Working Notes on Late Interaction Dynamics: Analyzing Targeted Behaviors of Late Interaction Models

arXiv cs.AI / 3/30/2026

💬 OpinionIdeas & Deep AnalysisModels & Research

Key Points

  • The paper studies understudied dynamics in Late Interaction retrieval models, focusing on length bias from multi-vector scoring and the similarity distribution after MaxSim pooling.
  • Experiments on state-of-the-art models using the NanoBEIR benchmark show that the length bias predicted for causal late-interaction models largely holds in practice.
  • It also finds that bi-directional models can experience length bias in extreme cases, indicating the issue is broader than causal variants alone.
  • The authors report no significant similarity trend beyond the top-1 token, suggesting the MaxSim operator effectively leverages token-level matches for retrieval.

Abstract

While Late Interaction models exhibit strong retrieval performance, many of their underlying dynamics remain understudied, potentially hiding performance bottlenecks.

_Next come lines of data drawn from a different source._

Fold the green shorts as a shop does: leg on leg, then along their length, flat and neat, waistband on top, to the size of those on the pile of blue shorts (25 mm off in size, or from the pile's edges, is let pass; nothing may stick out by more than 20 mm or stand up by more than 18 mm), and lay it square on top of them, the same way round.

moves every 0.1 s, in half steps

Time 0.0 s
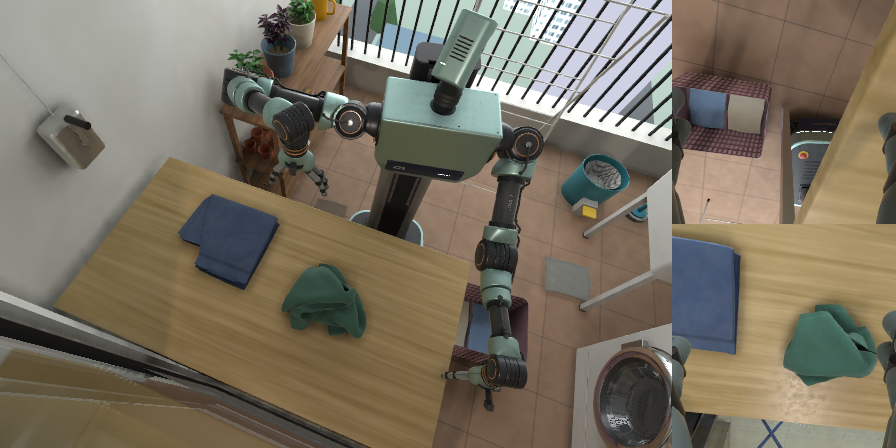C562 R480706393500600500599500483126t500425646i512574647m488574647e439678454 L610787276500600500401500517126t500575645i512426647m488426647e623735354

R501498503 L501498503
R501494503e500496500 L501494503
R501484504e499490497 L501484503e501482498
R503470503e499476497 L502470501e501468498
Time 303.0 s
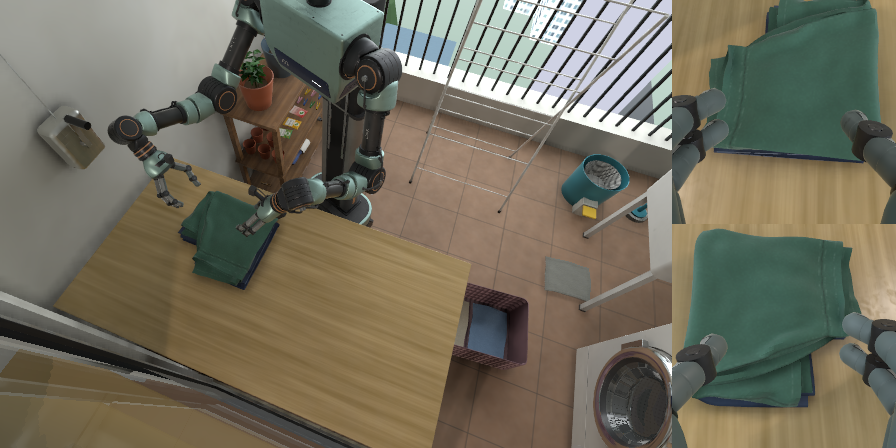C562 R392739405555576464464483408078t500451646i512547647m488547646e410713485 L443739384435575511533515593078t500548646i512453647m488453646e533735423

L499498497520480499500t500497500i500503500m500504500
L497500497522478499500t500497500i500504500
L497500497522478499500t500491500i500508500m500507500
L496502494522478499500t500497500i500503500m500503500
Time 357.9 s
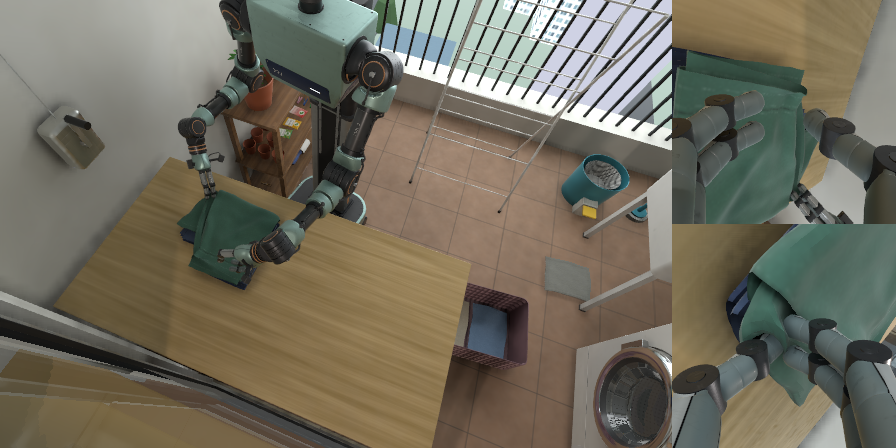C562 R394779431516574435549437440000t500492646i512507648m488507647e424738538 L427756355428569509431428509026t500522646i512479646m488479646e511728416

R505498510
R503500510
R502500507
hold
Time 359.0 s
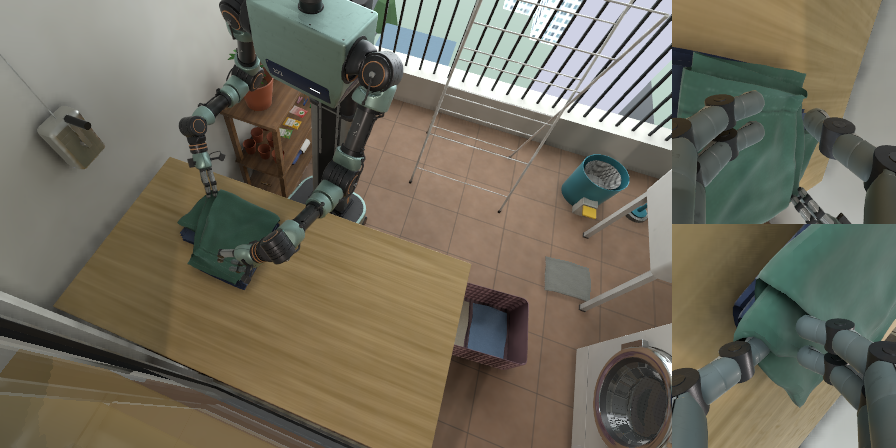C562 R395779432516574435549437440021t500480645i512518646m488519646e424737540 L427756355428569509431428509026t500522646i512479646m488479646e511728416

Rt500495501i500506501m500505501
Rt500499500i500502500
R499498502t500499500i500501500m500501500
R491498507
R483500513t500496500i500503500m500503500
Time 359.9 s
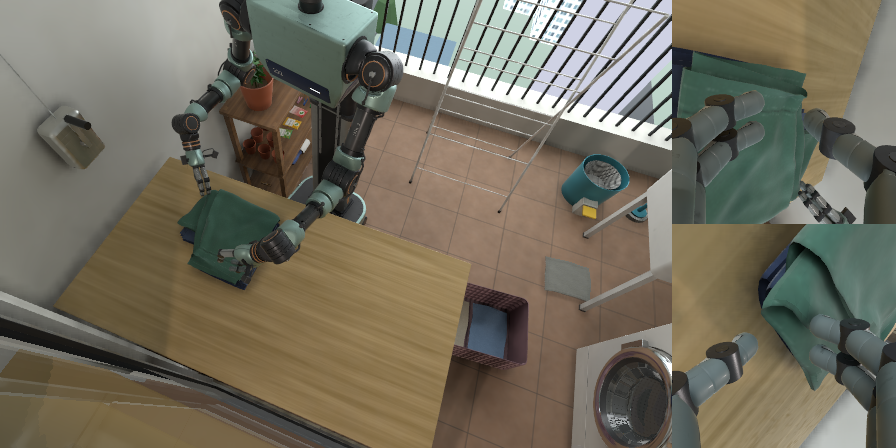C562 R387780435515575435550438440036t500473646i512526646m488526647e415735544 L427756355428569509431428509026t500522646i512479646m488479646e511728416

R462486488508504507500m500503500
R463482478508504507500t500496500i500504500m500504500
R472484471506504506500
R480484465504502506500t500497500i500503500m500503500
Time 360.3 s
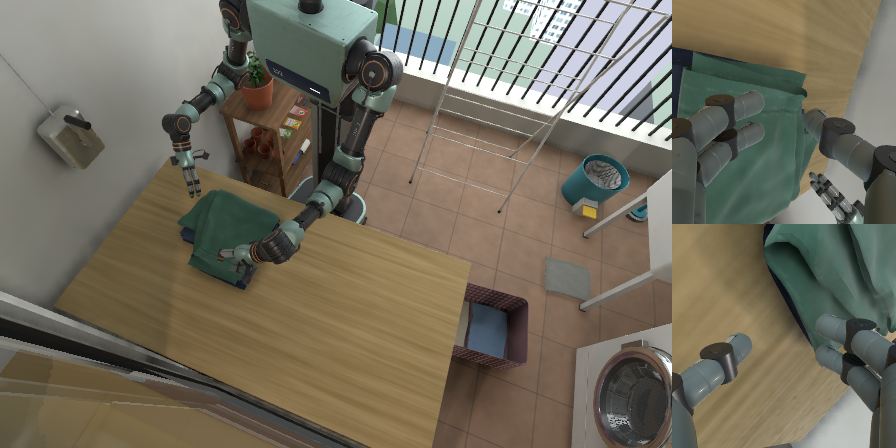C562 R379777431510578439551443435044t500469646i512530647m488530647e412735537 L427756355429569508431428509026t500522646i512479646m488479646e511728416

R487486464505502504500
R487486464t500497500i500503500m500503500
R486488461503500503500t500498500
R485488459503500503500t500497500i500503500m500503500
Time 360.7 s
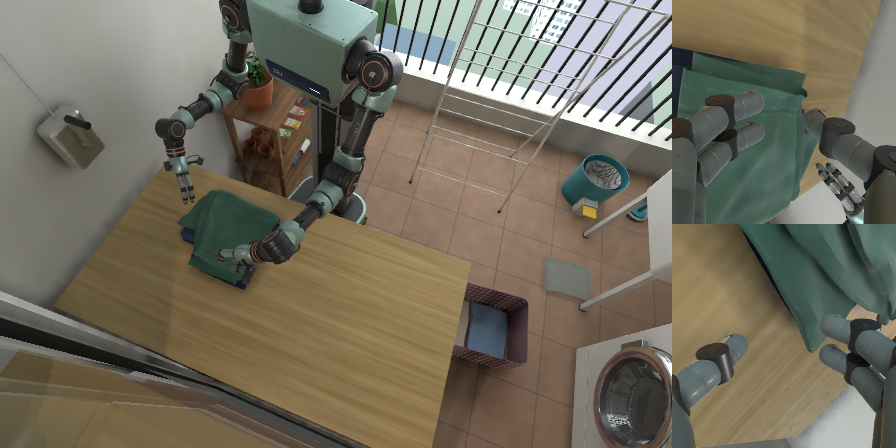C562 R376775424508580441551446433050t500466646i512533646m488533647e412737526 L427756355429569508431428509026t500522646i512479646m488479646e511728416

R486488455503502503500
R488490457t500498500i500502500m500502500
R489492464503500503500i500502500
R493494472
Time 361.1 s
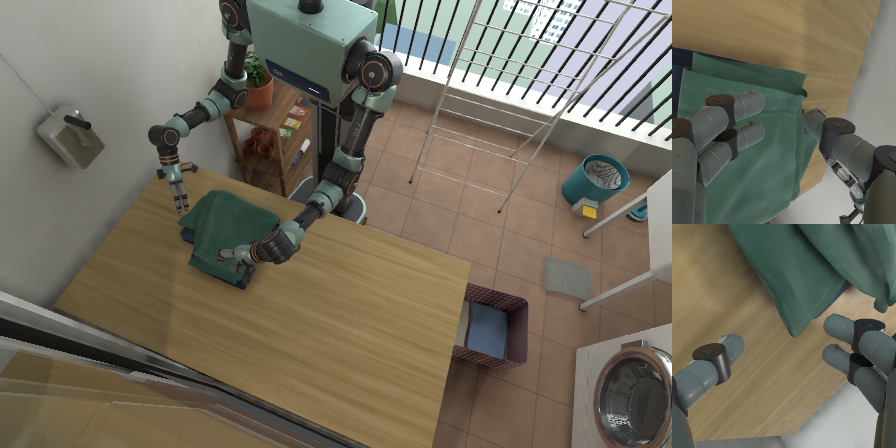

In this work, we focus on two topics in Late Interaction retrieval: a length bias that arises when using multi-vector scoring, and the similarity distribution beyond the best scores pooled by the MaxSim operator. We analyze these behaviors for state-of-the-art models on the NanoBEIR benchmark. Results show that while the theoretical length bias of causal Late Interaction models holds in practice, bi-directional models can also suffer from it in extreme cases. We also note that no significant similarity trend lies beyond the top-1 document token, validating that the MaxSim operator efficiently exploits the token-level similarity scores.